К тому же легкость вторглась в мою жизнь, как всегда сухую и беспорядочную и представляющуюся мне щекочущим ожиданием какой-то беспроигрышной лотереи, где я могу вынуть все, что угодно: кусок земляничного мыла, сидение в архиве в палатах первопечатника или вожделенное путешествие в Армению, о котором я не переставал мечтать.

Хозяин моей временной квартиры — молодой белокурый юрисконсульт — врывался по вечерам к себе домой, схватывал с вешалки резиновое пальто и ночью улетал на «юнкерсе» то в Харьков, то в Ростов.

Его нераспечатанная корреспонденция валялась по неделям на неумытых подоконниках и столах. Постель этого постоянно отсутствующего человека была покрыта украинским ковричком и подколота булавками.

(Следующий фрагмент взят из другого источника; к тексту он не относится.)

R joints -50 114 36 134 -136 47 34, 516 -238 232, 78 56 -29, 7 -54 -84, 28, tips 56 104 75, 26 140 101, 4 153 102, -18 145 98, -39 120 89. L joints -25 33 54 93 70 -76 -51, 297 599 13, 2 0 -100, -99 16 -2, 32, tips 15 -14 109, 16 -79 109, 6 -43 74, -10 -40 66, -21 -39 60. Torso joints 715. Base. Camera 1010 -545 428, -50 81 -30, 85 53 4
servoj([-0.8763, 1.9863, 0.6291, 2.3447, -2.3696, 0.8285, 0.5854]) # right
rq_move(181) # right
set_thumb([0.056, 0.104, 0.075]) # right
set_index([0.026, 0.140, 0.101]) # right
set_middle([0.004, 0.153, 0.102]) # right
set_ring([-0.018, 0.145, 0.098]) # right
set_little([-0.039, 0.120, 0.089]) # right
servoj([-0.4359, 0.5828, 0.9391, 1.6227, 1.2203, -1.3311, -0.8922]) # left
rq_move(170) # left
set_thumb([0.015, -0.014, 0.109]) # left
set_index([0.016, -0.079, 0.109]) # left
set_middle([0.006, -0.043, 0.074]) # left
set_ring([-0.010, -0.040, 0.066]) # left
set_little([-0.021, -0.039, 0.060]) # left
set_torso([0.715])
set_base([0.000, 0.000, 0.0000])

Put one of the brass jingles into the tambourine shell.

Вернувшись, он лишь потряхивал белокурой головой и ничего не рассказывал о полете.

Должно быть, величайшая дерзость — беседовать с читателем о настоящем в тоне абсолютной вежливости, которую мы почему-то уступили мемуаристам.

Мне кажется, это происходит от нетерпения, с которым я живу и меняю кожу.

Саламандра ничего не подозревает о черном и желтом крапе на ее спине. Ей невдомек, что эти пятна располагаются двумя цепочками или же сливаются в одну сплошную дорожку, в зависимости от влажности песка, от жизнерадостной или траурной оклейки террария.

Но мыслящая саламандра — человек — угадывает погоду завтрашнего дня, — лишь бы самому определить свою расцветку.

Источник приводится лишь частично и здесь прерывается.